During the summer of 2008, the Egyptian workers applied the organophosphorus pesticide, chlorpyrifos, to the cotton fields prior to the αCM application.Farahat et al. (2011) estimated chlorpyrifos exposures in these workers using urinary TCPy as a biomarker for chlorpyrifos. During the chlorpyrifos application,Farahat et al. (2011) reported peak urinary TCPy levels on July 10 in field station 1 (mean 1401)2, median 10505 ug/g creatinine). This peak median urinary TCPy level corresponds to estimated internal chlorpyrifos dose of 578.4 ug/kg/day. The peak median αCM doses estimated in the present study (1.52 µg/ kg BW/day) are several orders of magnitude lower than the estimated chlorpyrifos doses in this cohort. The route of exposure for chlorpyrifos in this occupational setting is primarily dermal (Fenske 2012) and because the application method for both insecticides is the same (backpack mistblower sprayers), it is plausible that the primary route of exposure for aCM in this study is also dermal. Human dosing studies have shown that there are differences between the elimination half-life and the dermal adsorption for CPF and aCM.Griffin et al. (1999) and Meuling et al. (2005) both reported average CPF elimination half-lives of 41h hours and ~1% adsorption, based upon the recovery of the applied dose as urinary metabolites and the amount of chlorpyrifos recovered from the skin subtracted from the amount applied to the skin.
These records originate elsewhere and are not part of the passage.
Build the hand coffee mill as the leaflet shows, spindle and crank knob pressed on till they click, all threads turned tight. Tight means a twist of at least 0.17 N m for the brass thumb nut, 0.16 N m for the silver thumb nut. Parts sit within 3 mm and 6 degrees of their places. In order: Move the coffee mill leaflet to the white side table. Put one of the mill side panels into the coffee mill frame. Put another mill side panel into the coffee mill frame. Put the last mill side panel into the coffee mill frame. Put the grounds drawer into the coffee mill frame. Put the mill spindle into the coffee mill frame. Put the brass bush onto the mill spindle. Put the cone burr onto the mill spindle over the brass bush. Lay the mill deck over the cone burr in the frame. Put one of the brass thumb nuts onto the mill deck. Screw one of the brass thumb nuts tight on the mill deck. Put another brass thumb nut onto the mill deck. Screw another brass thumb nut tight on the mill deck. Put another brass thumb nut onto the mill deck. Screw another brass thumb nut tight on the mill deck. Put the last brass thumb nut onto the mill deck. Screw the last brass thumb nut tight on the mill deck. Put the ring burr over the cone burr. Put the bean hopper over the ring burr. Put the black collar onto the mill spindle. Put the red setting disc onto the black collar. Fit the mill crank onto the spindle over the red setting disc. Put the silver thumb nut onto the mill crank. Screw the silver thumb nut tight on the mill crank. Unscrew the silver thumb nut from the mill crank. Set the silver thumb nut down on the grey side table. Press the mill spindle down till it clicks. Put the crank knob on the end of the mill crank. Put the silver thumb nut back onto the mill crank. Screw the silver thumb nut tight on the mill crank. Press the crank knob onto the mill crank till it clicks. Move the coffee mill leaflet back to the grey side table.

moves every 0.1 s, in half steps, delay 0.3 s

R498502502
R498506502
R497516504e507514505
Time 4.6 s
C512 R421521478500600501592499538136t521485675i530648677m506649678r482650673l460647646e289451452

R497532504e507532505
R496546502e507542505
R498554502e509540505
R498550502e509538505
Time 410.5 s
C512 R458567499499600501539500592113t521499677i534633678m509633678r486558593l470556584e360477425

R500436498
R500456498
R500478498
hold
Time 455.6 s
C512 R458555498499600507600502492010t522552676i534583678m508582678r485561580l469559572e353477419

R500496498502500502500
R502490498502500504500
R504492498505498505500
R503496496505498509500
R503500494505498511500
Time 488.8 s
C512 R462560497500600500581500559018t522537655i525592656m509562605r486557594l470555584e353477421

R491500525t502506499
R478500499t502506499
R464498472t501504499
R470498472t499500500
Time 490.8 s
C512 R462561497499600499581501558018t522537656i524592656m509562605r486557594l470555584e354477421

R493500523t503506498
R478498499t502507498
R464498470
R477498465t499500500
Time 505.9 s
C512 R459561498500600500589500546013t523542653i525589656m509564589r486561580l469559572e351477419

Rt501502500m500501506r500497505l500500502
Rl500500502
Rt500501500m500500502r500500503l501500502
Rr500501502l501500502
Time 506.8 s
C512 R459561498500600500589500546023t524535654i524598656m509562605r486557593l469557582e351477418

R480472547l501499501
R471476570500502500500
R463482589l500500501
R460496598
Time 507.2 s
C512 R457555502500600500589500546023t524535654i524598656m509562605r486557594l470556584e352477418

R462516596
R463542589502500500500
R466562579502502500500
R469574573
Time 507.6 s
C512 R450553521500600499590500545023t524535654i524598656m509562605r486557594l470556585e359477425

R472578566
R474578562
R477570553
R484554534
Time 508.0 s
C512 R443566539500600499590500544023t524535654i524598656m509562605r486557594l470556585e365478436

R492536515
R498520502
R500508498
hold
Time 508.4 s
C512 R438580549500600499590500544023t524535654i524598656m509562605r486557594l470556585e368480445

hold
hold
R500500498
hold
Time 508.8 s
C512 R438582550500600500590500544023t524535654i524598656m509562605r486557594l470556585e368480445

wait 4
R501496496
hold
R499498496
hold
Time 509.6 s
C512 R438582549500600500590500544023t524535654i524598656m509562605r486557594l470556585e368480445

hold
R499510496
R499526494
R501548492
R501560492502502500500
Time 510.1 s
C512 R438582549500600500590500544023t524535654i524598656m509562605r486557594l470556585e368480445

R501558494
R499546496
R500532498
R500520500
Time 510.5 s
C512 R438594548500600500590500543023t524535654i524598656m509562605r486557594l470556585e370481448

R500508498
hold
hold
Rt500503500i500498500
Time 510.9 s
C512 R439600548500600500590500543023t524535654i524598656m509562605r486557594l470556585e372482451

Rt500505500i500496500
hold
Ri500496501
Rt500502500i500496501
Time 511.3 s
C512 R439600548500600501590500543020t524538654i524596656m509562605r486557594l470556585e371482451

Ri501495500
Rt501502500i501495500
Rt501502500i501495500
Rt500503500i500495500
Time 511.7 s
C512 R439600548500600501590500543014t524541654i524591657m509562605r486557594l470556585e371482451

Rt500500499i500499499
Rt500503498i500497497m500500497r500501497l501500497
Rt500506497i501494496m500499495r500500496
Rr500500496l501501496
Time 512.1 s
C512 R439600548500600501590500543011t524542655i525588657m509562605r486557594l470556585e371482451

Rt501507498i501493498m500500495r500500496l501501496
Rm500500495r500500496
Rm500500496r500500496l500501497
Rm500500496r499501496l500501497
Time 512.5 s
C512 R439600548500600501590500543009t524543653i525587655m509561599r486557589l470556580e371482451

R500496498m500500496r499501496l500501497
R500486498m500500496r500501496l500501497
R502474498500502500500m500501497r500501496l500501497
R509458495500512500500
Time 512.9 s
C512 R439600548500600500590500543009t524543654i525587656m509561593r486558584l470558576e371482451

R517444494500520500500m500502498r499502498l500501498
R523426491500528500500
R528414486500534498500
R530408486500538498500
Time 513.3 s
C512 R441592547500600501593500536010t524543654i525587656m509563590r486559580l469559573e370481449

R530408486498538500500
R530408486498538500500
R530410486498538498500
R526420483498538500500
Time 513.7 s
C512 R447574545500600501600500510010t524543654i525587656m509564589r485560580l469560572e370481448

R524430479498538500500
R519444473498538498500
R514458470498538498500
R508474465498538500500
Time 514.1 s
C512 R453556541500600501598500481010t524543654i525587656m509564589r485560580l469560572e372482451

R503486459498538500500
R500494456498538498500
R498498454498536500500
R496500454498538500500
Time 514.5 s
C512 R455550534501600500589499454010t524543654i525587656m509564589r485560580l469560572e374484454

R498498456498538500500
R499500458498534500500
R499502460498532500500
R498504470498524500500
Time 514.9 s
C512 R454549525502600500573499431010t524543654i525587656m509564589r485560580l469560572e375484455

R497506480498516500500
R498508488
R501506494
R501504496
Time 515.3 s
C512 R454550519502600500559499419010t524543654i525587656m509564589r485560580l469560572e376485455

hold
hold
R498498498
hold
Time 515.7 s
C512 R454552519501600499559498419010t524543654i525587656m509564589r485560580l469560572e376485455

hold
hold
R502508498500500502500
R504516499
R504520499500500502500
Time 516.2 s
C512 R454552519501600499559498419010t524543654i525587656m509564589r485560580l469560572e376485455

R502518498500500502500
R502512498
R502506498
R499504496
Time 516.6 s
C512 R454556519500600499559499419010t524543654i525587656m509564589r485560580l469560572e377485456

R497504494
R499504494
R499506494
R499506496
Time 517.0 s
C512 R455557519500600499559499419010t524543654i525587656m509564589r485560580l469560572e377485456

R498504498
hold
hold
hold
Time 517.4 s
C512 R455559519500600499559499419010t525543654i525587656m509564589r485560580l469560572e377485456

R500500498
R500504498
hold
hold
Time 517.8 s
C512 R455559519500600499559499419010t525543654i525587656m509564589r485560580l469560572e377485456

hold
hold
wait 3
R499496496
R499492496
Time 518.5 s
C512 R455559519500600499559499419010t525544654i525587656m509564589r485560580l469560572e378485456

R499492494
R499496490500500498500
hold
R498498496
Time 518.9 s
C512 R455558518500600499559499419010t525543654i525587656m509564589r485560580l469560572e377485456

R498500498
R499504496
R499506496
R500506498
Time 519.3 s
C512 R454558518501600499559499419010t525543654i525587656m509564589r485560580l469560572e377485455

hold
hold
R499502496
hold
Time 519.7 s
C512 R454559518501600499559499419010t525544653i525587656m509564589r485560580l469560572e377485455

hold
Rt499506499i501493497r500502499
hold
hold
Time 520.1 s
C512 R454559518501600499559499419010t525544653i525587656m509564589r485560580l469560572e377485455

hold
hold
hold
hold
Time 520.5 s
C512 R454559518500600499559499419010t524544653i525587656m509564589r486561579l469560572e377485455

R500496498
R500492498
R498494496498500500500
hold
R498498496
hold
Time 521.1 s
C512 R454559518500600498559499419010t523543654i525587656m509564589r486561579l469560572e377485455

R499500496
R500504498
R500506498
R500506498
Two human dosing studies with aCM and cypermethrin calculated an elimination half-life range of 8–22 hours after the application of a single dermal dose, and ~0.1% of the applied dose was recovered as urinary metabolite DCCA (Eadsforth et al., 1988; Woollen et al., 1992). The variance between the half-life and the absorption of CPF and aCM can explain, in part, why the levels of the aCM urinary metabolites cis-DCCA and 3-PBA did not reach the exceedingly high levels as seen for the CPF urinary metabolite TCPy.

Several in vitro studies have shown that metabolism of pyrethroids is mediated by carboxylesterases (Crow et al., 2007; Nishi et al., 2006; Ross et al., 2006). Crow et al. 2007 demonstrated that the activity of human carboxylesterase 1 and 2 (hCE1 and hCE2) is inhibited after treatment with chlorpyrifos-oxon, the active metabolite of chlorpyrifos, and metabolism assays indicate that hydrolysis of trans-permethrin is inhibited by chlorpyrifos-oxon in human liver fractions (Choi et al., 2004). The Egyptian agriculture workers were spraying chlorpyrifos for up to 17 days just prior to the application of αCM on the cotton fields. Thus, there is potential for interactions in the metabolism of chlorpyrifos and αCM in vivo. Prior exposure to chlorpyrifos could inhibit the carboxylesterases ability to detoxify αCM, thereby altering the pharmacokinetic and toxic potential of αCM. Future studies designed to assess the interactive effects of these two classes of insecticides will be critical in examining the impact of combined and sequential exposures on human health.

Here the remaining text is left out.